Les chiffres de l'immobilier gardois analysés par la chambre des notaires
La pierre ne connaît pas la crise ? Selon Me Pierre Devine, notaire à Roquemaure et délégué aux chiffres de l’immobilier au sein de la chambre des notaires du Gard, le marché de l'immobilier gardois a globalement bien résisté aux conséquences économiques de la pandémie. « Jusqu’à mars 2020, le marché gardois se portait très bien, comme en 2019 d’ailleurs », note-t-il. « Durant le confinement, sans surprise, les ventes ont ralenti puis ont connu une reprise tonitruante au printemps 2020. En lissant sur toute l’année 2020, l’année a été relativement équivalente à la précédente », explique-t-il à La Lettre M.
Hausse des ventes dans l'ancien
Sur la période allant de septembre 2020 à septembre 2021, « le volume des ventes dans le département a grimpé de 12 % dans l’ancien (par rapport à la période septembre 2019/septembre 2020, NDLR), tous biens confondus, et de 18 % pour les appartements anciens », relève le notaire.
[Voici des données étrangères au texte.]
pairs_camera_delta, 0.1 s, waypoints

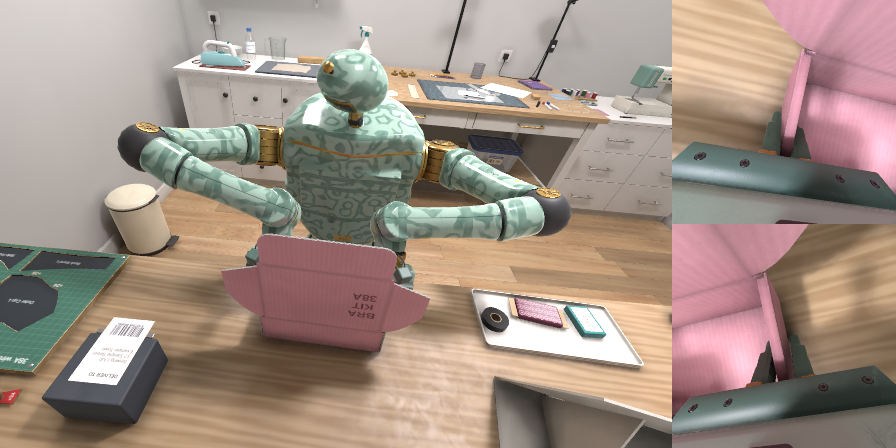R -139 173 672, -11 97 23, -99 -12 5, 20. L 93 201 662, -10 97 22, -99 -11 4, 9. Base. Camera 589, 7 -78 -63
Et de poursuivre : « Cette hausse assez marquée peut être attribuée à un phénomène de rattrapage après une période d’attentisme. En termes de prix toutefois, l’augmentation est plus mesurée : + 8 à 10 % en moyenne dans l’ancien. Dans le neuf, à Nîmes, le prix du m2 neuf oscille autour de 3 100 €, contre 2 270 € dans l’ancien. Nous n’observons pas de hausse significative des volumes de vente dans le neuf car les programmes immobiliers peinent à sortir de terre. Ils sont ralentis par les recours notamment. » Pas de tendance à la hausse non plus pour les ventes de terrains à bâtir. Ni en volume ni en prix. « En juin 2021, le prix moyen d’un terrain à bâtir dans le Gard était de 77 000 € environ pour une surface de 600 m2. Des chiffres similaires à 2016-2017 », précise Me Devine.
Engouement des citadins
Le Gard tirerait, pour l’instant, mieux son épingle du jeu que l’Hérault. « Les citadins, notamment les Parisiens, en quête d’un jardin, d’une terrasse, après les confinements successifs se sont orientés vers des villes moyennes, voire même petites et l’Hérault, qui compte plus de grandes villes, a moins profité de cette tendance que le Gard. Les citadins ont revendu leur appartement au prix fort et ont pu s’offrir de jolis biens dans le département ». Le notaire redoute toutefois un essoufflement de cette tendance. « Les Parisiens qui doivent toujours travailler un ou deux jours par semaine à Paris et vont se retrouver avec la pelouse à tondre, la maison à entretenir…risquent de déchanter. D’autant plus que les impôts fonciers sont nettement plus élevés dans le Gard qu’à Paris. S’ils viennent à regretter leur décision et à revendre leur maison gardoise, qui pourra les racheter ? », demande-t-il.